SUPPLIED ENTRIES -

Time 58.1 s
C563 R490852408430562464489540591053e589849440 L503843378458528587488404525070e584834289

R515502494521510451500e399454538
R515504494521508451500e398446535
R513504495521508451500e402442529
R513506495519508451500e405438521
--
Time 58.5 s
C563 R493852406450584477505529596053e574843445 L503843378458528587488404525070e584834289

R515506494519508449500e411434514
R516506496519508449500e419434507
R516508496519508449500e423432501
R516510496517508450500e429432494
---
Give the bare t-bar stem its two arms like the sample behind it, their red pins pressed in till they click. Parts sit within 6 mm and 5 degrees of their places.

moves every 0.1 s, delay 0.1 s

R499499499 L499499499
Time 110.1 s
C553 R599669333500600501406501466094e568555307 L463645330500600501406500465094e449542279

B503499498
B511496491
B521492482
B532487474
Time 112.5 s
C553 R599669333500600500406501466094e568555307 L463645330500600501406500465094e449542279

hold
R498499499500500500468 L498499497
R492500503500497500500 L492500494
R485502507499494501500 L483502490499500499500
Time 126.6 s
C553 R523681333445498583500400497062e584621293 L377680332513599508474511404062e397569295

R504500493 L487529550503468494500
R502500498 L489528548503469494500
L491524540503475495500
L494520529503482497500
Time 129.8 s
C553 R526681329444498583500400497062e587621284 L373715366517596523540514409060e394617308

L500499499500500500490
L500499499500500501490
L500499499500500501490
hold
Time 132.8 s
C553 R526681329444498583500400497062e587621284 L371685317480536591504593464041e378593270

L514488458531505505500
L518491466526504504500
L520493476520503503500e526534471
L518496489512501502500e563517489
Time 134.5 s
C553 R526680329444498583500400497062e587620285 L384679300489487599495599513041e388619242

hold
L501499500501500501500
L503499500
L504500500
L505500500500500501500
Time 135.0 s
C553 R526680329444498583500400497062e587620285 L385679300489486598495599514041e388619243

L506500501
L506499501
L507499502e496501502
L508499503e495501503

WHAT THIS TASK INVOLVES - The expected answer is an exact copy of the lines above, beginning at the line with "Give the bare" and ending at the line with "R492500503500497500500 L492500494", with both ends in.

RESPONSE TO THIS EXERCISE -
Give the bare t-bar stem its two arms like the sample behind it, their red pins pressed in till they click. Parts sit within 6 mm and 5 degrees of their places.

moves every 0.1 s, delay 0.1 s

R499499499 L499499499
Time 110.1 s
C553 R599669333500600501406501466094e568555307 L463645330500600501406500465094e449542279

B503499498
B511496491
B521492482
B532487474
Time 112.5 s
C553 R599669333500600500406501466094e568555307 L463645330500600501406500465094e449542279

hold
R498499499500500500468 L498499497
R492500503500497500500 L492500494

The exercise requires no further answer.